Prof Lodewyk Sutton completed his LLB degree at UNISA and became a qualified advocate. In 2007, he started Theological studies at the University of Pretoria, where he obtained his BTh, BA Honours in Ancient Languages and Cultures, and MDiv degrees, all with distinction. In 2014, his MTh degree was upgraded to the PhD programme, resulting in him being the first Theological student at the University of Pretoria to have his MTh upgraded to a doctorate. In 2015, he obtained his PhD in Old Testament Studies with a thesis titled A trilogy of war and renewed honour? Psalms 108, 109 and 110 as a literary composition. He was a research fellow in the Department of Old Testament Studies (Faculty of Theology) at the University of Pretoria until the end of 2017. He was appointed in the Department of Old and New Testament Studies within the Faculty of Theology and Religion at the University of the Free State in 2018 and currently serves as Head of the Department. He completed an MA in Semitic languages in the Department of Ancient Languages and Cultures (Faculty of Humanities, UP) in 2019. He also served as a minister in the Dutch Reformed Church Lyttelton East for more than five years and is still an ordained minister in the Dutch Reformed Church.  His field of research is the book of Psalms in the Old Testament (Hebrew Bible and Christian Bible). In the Psalms, he researches Psalms from the perspectives of ‘literary space’ (narrative space or theory, social space, and ancient Near Eastern spatial orientation), ‘body’ (anthropology in the Old Testament), and ‘war’ (imagery and language) to indicate the relation between Psalms, called the ‘shape and shaping of the Psalter’ (part of the Canonical‐criticism method).
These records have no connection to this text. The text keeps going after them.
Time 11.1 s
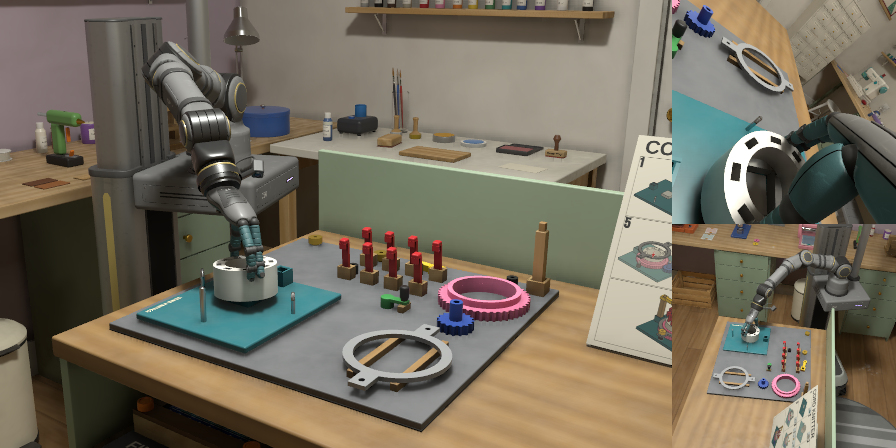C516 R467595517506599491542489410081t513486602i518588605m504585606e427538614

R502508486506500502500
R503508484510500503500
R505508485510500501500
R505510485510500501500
Prof Henco van der Westhuizen completed his PhD in Systematic Theology at Stellenbosch University in 2014. His research interests focus on the intersections between pneumatology, philosophy, and public theology. After completing a monograph on the intersection of pneumatology and public theology, he is exploring the intersections of pneumatology and philosophy – more particularly the intersections between theologies of Spirit and language, hermeneutics, phenomenology, existentialism, and deconstruction. During 2021, Prof Van der Westhuizen authored the book, Faith Active in Love: On the Theology of Michael Welker, published by Peter Lang in Berlin. He also served as editor of the forthcoming book, Letters to a Young Theologian, published by Fortress Press in Minneapolis.